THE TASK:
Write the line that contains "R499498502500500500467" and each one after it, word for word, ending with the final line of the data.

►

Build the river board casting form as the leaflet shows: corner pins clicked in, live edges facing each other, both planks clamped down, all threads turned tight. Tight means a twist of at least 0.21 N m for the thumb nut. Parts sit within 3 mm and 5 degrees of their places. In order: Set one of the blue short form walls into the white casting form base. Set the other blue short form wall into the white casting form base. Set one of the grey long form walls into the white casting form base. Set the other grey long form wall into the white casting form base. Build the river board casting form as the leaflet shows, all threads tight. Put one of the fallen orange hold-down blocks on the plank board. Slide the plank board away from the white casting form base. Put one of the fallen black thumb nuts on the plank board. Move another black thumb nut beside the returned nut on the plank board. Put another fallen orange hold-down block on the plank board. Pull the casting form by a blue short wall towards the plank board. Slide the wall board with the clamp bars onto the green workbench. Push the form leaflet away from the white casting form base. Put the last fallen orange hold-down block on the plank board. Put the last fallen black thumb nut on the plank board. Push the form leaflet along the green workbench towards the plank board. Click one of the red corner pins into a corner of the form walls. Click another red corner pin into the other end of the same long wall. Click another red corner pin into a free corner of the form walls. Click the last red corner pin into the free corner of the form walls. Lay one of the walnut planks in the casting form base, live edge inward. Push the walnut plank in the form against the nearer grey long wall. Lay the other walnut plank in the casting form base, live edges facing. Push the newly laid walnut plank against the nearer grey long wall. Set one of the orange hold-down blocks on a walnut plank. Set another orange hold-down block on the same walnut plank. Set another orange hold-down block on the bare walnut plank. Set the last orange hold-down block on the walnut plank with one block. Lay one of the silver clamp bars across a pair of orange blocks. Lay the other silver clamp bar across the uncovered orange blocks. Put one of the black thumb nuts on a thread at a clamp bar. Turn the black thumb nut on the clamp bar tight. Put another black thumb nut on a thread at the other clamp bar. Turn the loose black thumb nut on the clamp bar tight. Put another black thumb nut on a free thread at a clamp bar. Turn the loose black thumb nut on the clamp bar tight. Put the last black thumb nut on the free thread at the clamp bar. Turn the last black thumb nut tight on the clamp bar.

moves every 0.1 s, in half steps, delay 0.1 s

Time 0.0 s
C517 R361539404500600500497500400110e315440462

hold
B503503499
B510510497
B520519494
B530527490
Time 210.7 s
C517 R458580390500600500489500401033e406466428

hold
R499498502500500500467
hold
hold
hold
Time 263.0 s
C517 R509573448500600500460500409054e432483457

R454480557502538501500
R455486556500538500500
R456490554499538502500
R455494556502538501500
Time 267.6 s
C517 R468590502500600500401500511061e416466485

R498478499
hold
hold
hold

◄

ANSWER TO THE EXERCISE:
R499498502500500500467
hold
hold
hold
Time 263.0 s
C517 R509573448500600500460500409054e432483457

R454480557502538501500
R455486556500538500500
R456490554499538502500
R455494556502538501500
Time 267.6 s
C517 R468590502500600500401500511061e416466485

R498478499
hold
hold
hold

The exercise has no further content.